Crise do coronavírus é o pior cenário já enfrentado pela logística brasileira

ENTREVISTA:

PEDRO FRANCISCO MOREIRA | PRESIDENTE DA ABRALOG

Qual é a importância da logística neste momento de extrema gravidade?

A logística continua tendo a mesma importância. O que mudou no dia a dia dos logísticos é que estamos passando pelo pior cenário de toda a história da logística brasileira. Nada se compara. As epidemias existem desde o início dos tempos; essa, no entanto, é a primeira que ocorre com informação em tempo real, que aos poucos aumenta a sensação de medo e pânico. O coronavírus inseriu um componente dramático na vida nacional. Veio o isolamento social e tome notícia ruim, uma atrás da outra. O problema é que as primeiras emergências adotadas não levaram em conta o funcionamento da logística. Apesar disso, o País não parou.

Como assim?

A questão básica é que quando as primeiras medidas foram tomadas, as pessoas se esqueceram da maneira como funciona uma cadeia logística. Não adianta determinar que alimentos, remédios e produtos de higiene são ítens essenciais, ao mesmo tempo em que ocorrem bloqueios em estradas, e ausência de serviços mínimos em funcionamento, como postos de serviços, falta de atendimento médico, borracharias sem trabalhar, horas e horas de viagem sem se ver um restaurante… . Se a indústria de embalagem não estiver produzindo, remédios e alimentos não vão sair das linhas de produção. A falta de um parafuso pode parar uma máquina; o delivery só vai distribuir refeições se o alimento chegar, e assim por diante.

Nessa situação, como a cadeia logística deveria ter sido considerada?

No primeiro dia útil após a decretação de calamidade pública nacional, 23.3.2020, a Abralog alertou que para enfrentar esse momento, era preciso deixar a logística trabalhar – e para isso se tornava urgente entender como funciona essa cadeia. A logística é um ambiente não-confinável. Grandes abastecedores têm de ser liberados para receber carga. Toda a produção está conectada, e ela depende da logística. A indústria não pode parar. Sem logística, o arroz não vai chegar em casa, assim como sem transporte, as fábricas não vão funcionar. A logística é muito mais do que colocar carga em cima do caminhão, trem, avião, barcaças fluviais ou nos navios da cabotagem. A cadeia logística começa na compra e manuseio da matéria prima, indo até ao produto acabado, que ainda tem de chegar aos pontos de venda e ao consumidor.

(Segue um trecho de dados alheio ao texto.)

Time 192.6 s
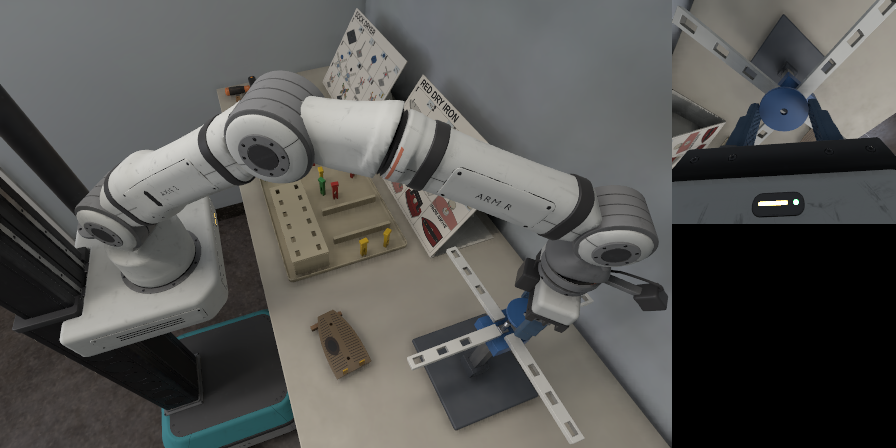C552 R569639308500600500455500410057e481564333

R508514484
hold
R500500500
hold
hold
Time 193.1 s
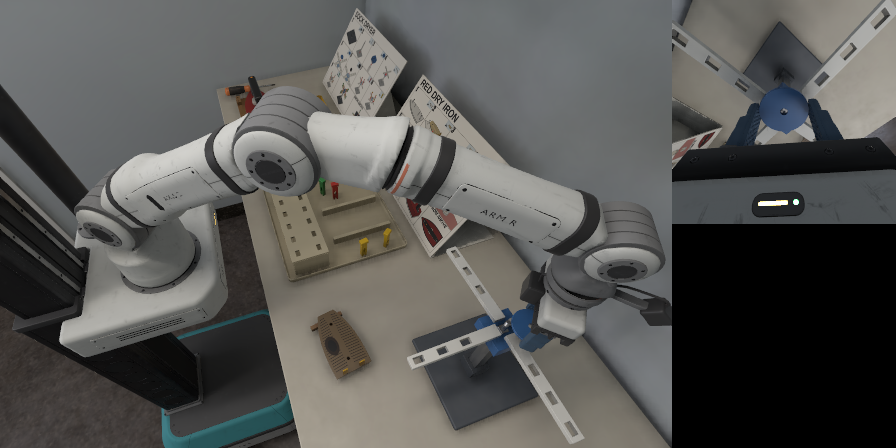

Que ações a Abralog tem tomado para auxiliar e informar o setor nesse momento?

Vínhamos acompanhando o coronavírus desde o final do ano passado. Quando surgiu o primeiro caso no Brasil, voltamos a instalar o Comitê de Acompanhamento de Crises, que foi inaugurado durante a greve dos caminhoneiros. Nossa primeira preocupação era justamente o fato de o Brasil não ter a noção de como é, e como funciona, a cadeia logística de abastecimento.

Como a logística ­ajuda a população a encarar o momento atual?

A população já consegue entender o valor da logística. Aliás, isso é recente e começou com a greve dos caminhoneiros, que parou o País. Agora, com o isolamento social forçado, a população viu, que além do trabalho excepcional dos profissionais da área de saúde, havia também a ação solidária, profissional e destemida, dos integrantes da cadeia logística, que estão na linha de frente, nas trincheiras, como os caminhoneiros, quem trabalha nos centros de distribuição e armazenagem de produtos, os policiais e fiscais, enfim, é aquela frase que ficou famosa – “os que estão nas ruas e estradas, para que todo o resto da população possa ficar em casa”.

Como será a logística depois da crise?

Imagino que o setor sairá desse pesadelo aliviado e extremamente orgulhoso do trabalho realizado. Será como se comemorássemos o fim de uma grande guerra. A logística desse pós-guerra deve se dar com jeito de recessão; seguramente haverá de se reconstruir estruturas empresariais e de serviço que venham a se desfazer pela crise do coronavírus – a carteira de clientes, a saúde financeira das empresas afetadas, enfim, um começar de novo.

Haverá, então, muito trabalho pela frente, não vai ser possível um relaxamento…

 Em hipótese alguma. Logística é como notícia: ao ser divulgada, já começa a ficar desatualizada e outras precisam ser escritas.

Agora em agosto, vamos ter a Intermodal 2020, e a XXIII Conferência Nacional de Logistica, da Abralog, que foram postergadas pela crise. Que papel esses eventos vão ter?

Acredito que a Intermodal e a CNL, esses eventos, que são mais importantes da América do Sul nas áreas de logística, transportes e comércio exterior, vão servir para um grande e solidário encontro de combatentes dessa guerra. A reconstrução do que foi perdido vai passar pelas atrações da feira e da conferência. O show não pode parar.